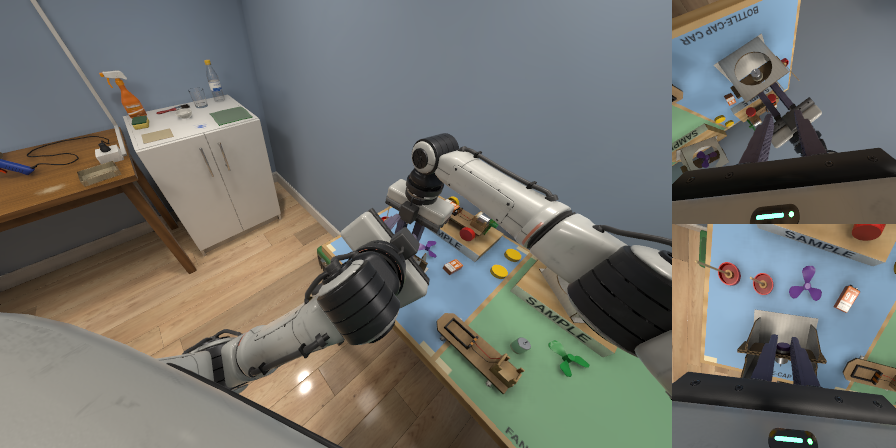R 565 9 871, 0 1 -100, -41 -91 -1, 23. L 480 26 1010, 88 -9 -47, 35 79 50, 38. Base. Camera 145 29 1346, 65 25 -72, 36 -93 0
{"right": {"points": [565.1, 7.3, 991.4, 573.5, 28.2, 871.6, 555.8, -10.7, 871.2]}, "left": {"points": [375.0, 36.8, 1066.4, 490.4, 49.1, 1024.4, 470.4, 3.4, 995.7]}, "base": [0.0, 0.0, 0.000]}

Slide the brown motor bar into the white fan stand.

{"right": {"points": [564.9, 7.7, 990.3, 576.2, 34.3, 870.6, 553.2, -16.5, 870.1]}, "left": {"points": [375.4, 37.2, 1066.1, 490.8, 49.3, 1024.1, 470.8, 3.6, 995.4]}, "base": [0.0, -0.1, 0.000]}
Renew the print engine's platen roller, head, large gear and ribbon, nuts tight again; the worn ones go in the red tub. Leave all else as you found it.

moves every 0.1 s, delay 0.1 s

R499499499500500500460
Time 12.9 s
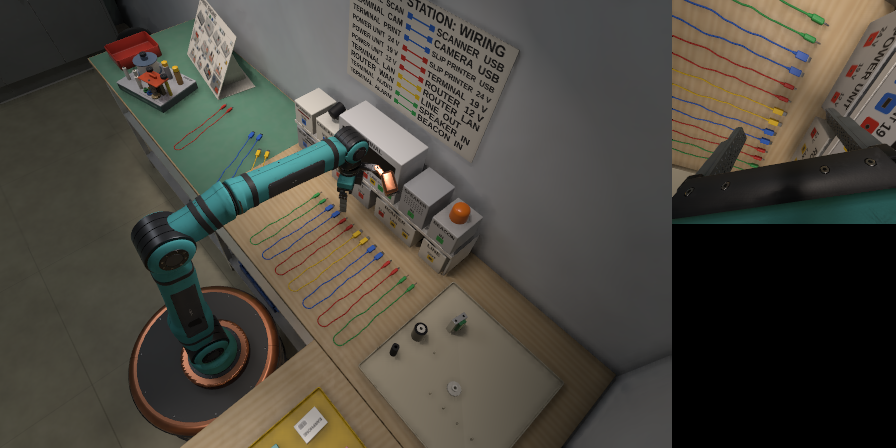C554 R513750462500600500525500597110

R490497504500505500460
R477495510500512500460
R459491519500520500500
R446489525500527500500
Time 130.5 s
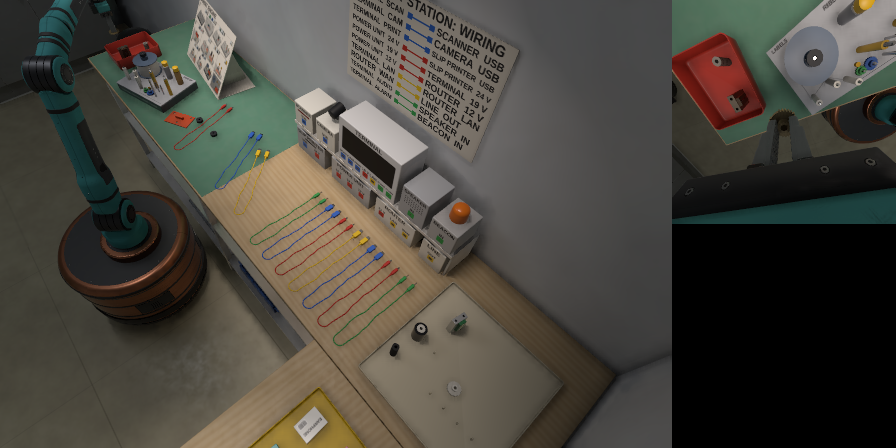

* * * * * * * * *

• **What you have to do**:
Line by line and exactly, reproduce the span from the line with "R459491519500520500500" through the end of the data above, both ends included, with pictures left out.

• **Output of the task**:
R459491519500520500500
R446489525500527500500
Time 130.5 s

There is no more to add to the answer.